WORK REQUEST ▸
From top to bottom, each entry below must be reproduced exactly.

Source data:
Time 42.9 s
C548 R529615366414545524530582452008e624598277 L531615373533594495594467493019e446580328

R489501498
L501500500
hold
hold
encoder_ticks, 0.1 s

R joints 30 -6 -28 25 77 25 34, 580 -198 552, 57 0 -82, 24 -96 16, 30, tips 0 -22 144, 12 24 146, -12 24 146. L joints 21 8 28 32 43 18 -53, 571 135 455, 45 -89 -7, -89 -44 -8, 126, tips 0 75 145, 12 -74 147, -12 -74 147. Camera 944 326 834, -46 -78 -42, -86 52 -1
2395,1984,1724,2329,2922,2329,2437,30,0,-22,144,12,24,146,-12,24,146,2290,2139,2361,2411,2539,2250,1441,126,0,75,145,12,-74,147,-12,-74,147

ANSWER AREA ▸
Time 42.9 s
C548 R529615366414545524530582452008e624598277 L531615373533594495594467493019e446580328

R489501498
L501500500
hold
hold
encoder_ticks, 0.1 s

R joints 30 -6 -28 25 77 25 34, 580 -198 552, 57 0 -82, 24 -96 16, 30, tips 0 -22 144, 12 24 146, -12 24 146. L joints 21 8 28 32 43 18 -53, 571 135 455, 45 -89 -7, -89 -44 -8, 126, tips 0 75 145, 12 -74 147, -12 -74 147. Camera 944 326 834, -46 -78 -42, -86 52 -1
2395,1984,1724,2329,2922,2329,2437,30,0,-22,144,12,24,146,-12,24,146,2290,2139,2361,2411,2539,2250,1441,126,0,75,145,12,-74,147,-12,-74,147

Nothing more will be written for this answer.